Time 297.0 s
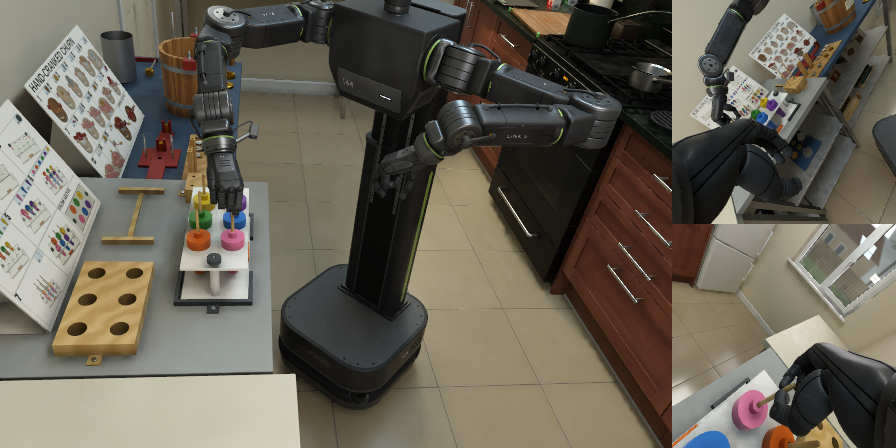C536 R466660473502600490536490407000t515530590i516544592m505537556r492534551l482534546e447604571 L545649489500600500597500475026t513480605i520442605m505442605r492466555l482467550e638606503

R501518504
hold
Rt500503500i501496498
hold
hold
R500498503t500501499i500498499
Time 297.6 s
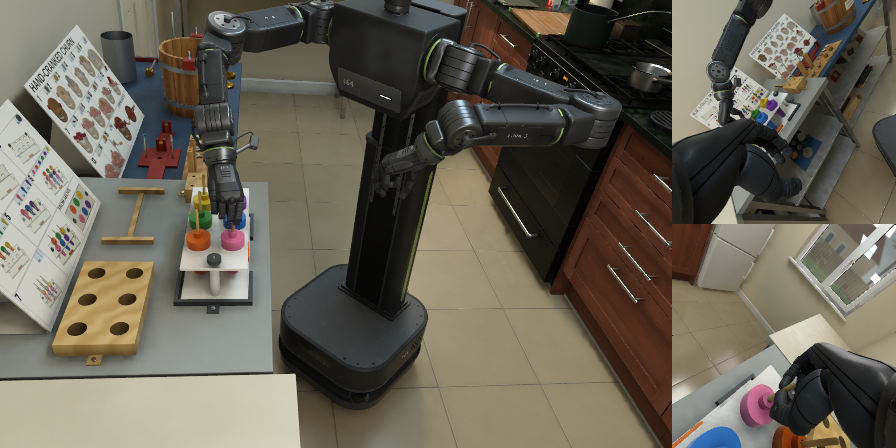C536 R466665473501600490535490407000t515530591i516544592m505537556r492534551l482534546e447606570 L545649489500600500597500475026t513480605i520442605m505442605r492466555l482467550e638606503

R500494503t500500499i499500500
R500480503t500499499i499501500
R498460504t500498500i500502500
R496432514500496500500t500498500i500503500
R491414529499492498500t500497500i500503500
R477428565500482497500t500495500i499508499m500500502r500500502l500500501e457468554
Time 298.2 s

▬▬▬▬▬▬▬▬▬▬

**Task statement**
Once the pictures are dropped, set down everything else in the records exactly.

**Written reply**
Time 297.0 s
C536 R466660473502600490536490407000t515530590i516544592m505537556r492534551l482534546e447604571 L545649489500600500597500475026t513480605i520442605m505442605r492466555l482467550e638606503

R501518504
hold
Rt500503500i501496498
hold
hold
R500498503t500501499i500498499
Time 297.6 s
C536 R466665473501600490535490407000t515530591i516544592m505537556r492534551l482534546e447606570 L545649489500600500597500475026t513480605i520442605m505442605r492466555l482467550e638606503

R500494503t500500499i499500500
R500480503t500499499i499501500
R498460504t500498500i500502500
R496432514500496500500t500498500i500503500
R491414529499492498500t500497500i500503500
R477428565500482497500t500495500i499508499m500500502r500500502l500500501e457468554
Time 298.2 s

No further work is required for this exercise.